Il trattamento della malattia di Dent deve essere guidato da un nefrologo ed è finalizzato a ridurre i sintomi della malattia attraverso l’assunzione di farmaci che inibiscono la formazione di calcoli renali e di integratori che correggono i disturbi elettrolitici e metabolici.
Il trattamento può richiedere la collaborazione coordinata di un’équipe di medici specialisti: pediatri, nefrologi e urologi, dietologi e altri professionisti della salute.
- Ridurre al minimo la deposizione di calcio (trattamento di profilassi per prevenire la formazione di calcoli)
- Rimozione di calcoli dal tratto urinario (trattamento sintomatico)
- Trattamento degli effetti della malattia, compresa la correzione dei disturbi elettrolitici, nonché dei disturbi derivanti dall’insufficienza renale cronica progressiva
Non dimenticate che in situazioni come diarrea, febbre, vomito o clima caldo, il fabbisogno di liquidi aumenta.
L’aumento della perdita di liquidi o la diminuzione della capacità di assumere liquidi devono richiedere l’intervento immediato di un medico per evitare una progressione rapida della malattia. In certi casi se l’assunzione orale di liquidi è difficoltosa può essere necessaria la somministrazione di liquidi per via endovenosa. I pazienti stessi, i curanti e gli insegnanti devono essere consapevoli della problematica.
Attenzione!
- Portate sempre con voi documenti che riportino le vostre malattie/malattiedel vostro bambino.
- L’apporto giornaliero di liquidi deve essere superiore a 2,5-3 litri per m² di superficie corporea.
- Assicuratevi di avere sempre a disposizione molti liquidi. Portate sempre con voi dell’acqua quando visitate luoghi nuovi.
- Bevete anche senza sete ad intervalli regolari durante l’arco della giornata.
- Programmate visite frequenti alla toilette.
- È utile impostare dei promemoria sul cellulare per ricordarvi di bere acqua oppure utilizzare applicazioni speciali per registrare la quantità di acqua bevuta.
Ricordate di avere sempre bottiglie d’acqua piene a portata di mano, in casa, in auto, nello zaino o nella borsa.
Un’assunzione limitata di sale da cucina riduce la quantità di calcio escreta nelle urine e quindi il rischio di formazione di calcoli renali.
Poiché la malattia di Dent è caratterizzata dalla perdita tubulare di importanti minerali, come il potassio, è necessario integrarli per mantenere le loro concentrazioni ematiche nella norma.

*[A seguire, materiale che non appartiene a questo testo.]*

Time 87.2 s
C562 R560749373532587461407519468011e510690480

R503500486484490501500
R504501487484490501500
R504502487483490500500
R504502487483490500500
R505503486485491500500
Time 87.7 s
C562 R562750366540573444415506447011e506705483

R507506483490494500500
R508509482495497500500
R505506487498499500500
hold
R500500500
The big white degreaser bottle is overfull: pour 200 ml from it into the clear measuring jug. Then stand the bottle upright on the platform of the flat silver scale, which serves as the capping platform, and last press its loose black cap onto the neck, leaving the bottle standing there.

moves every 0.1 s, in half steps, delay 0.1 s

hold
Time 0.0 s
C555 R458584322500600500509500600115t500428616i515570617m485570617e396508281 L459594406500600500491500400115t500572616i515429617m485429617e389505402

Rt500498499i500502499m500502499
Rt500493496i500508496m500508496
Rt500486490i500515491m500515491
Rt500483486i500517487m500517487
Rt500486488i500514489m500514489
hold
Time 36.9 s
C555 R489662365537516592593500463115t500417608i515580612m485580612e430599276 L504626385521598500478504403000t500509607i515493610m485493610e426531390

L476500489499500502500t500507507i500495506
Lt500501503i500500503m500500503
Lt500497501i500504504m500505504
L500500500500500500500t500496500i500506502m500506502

Nei pazienti con bassi livelli di fosfato (ipofosfatemia) e rachitismo vengono prescritti integratori di fosfato. L’integrazione di fosfati è in grado di ridurre l’ipercalciuria anche in assenza di ipofosfatemia.

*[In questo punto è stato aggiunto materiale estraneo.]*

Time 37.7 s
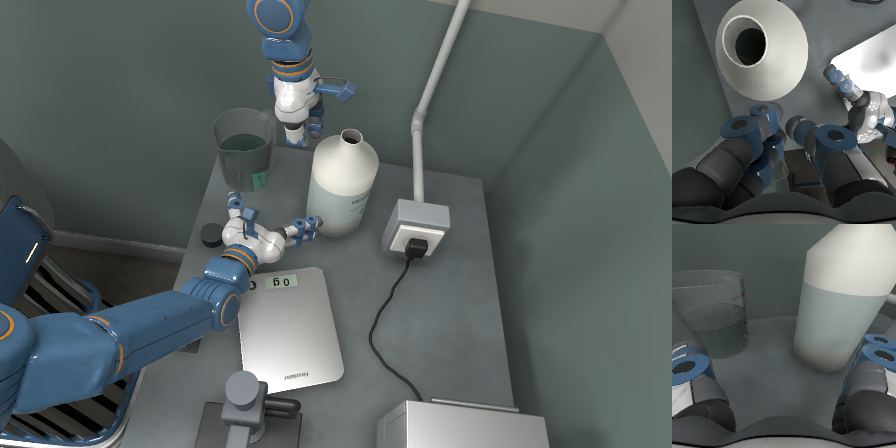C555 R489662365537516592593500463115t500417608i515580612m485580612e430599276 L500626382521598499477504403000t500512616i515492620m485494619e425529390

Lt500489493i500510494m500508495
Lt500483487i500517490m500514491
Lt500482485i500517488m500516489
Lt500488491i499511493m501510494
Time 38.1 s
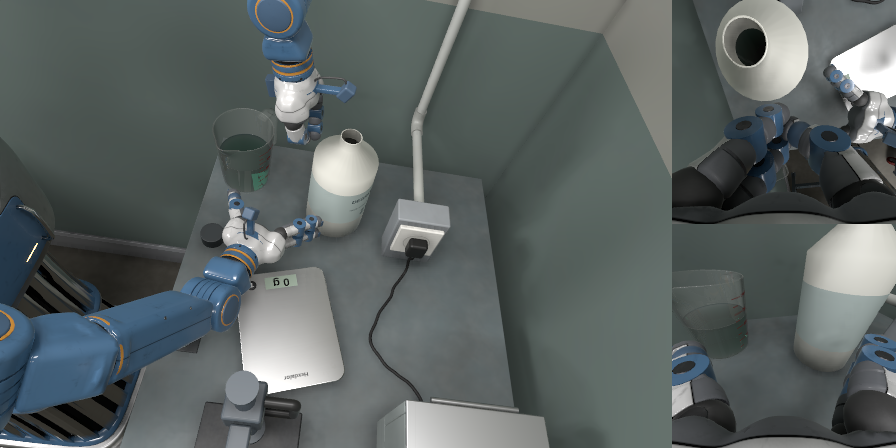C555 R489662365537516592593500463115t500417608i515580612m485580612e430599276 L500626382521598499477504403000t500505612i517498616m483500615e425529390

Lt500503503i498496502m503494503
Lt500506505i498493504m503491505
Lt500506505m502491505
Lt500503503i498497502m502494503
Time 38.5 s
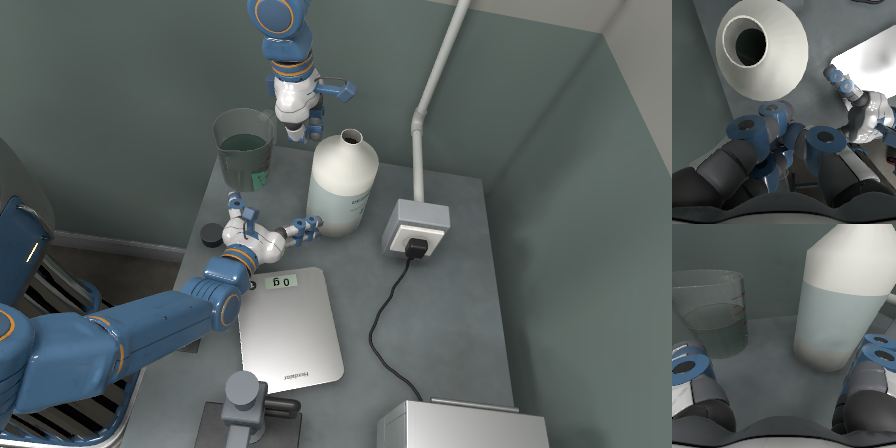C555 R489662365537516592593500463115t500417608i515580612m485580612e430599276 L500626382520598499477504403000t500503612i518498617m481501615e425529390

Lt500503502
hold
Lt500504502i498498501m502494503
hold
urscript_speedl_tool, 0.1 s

I farmaci che riducono la cristallizzazione del calcio (in combinazione con l’assunzione di liquidi) possono ridurre ulteriormente il rischio di formazione di calcoli.

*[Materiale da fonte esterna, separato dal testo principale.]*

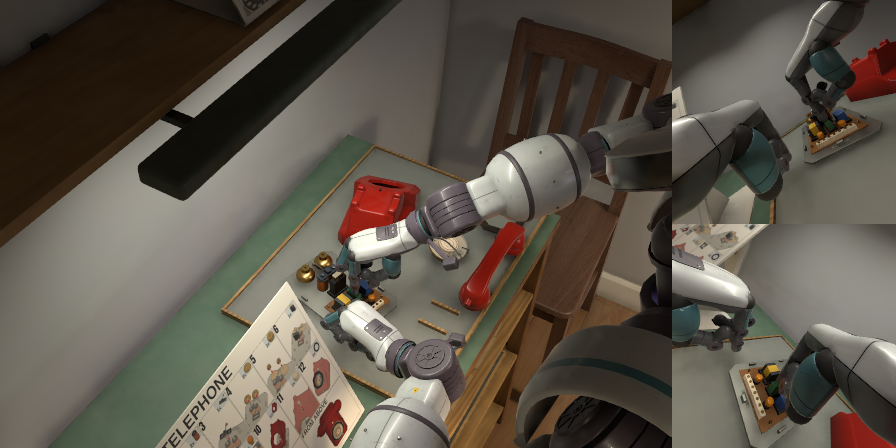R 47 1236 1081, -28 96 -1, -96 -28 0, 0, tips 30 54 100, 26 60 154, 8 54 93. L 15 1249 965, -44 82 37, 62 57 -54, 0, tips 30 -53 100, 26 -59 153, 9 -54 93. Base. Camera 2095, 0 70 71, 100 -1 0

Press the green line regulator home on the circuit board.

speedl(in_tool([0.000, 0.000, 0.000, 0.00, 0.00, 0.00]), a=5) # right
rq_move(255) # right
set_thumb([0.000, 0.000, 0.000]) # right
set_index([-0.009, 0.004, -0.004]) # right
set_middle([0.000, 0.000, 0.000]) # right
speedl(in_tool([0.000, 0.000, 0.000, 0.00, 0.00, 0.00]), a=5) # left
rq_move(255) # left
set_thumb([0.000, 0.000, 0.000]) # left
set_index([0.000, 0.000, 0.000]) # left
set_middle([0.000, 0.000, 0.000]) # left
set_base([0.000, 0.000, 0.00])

I risultati migliori si ottengono quando questi farmaci vengono assunti a intervalli regolari durante la giornata.
Ad esempio, il citrato di potassio forma complessi solubili con il calcio nelle urine e riduce così la disponibilità di calcio alla formazione di cristalli.
Il citrato viene metabolizzato in bicarbonato nel fegato e rende sangue e urine più alcalini (pH più alto di sangue e urine). In queste condizioni il citrato viene riassorbito meno nel tubulo renale ed escreto nelle urine. Nelle urine il citrato lega il calcio e ne riduce la disponibilità per la formazione di calcoli.
La quantità di citrato da assumere varia da individuo a individuo sulla base del pH delle urine, il pH può essere controllato utilizzando delle apposite cartine indicatrice di pH.
I valori target di pH delle urine sono compresi tra 6.2 e 7.4.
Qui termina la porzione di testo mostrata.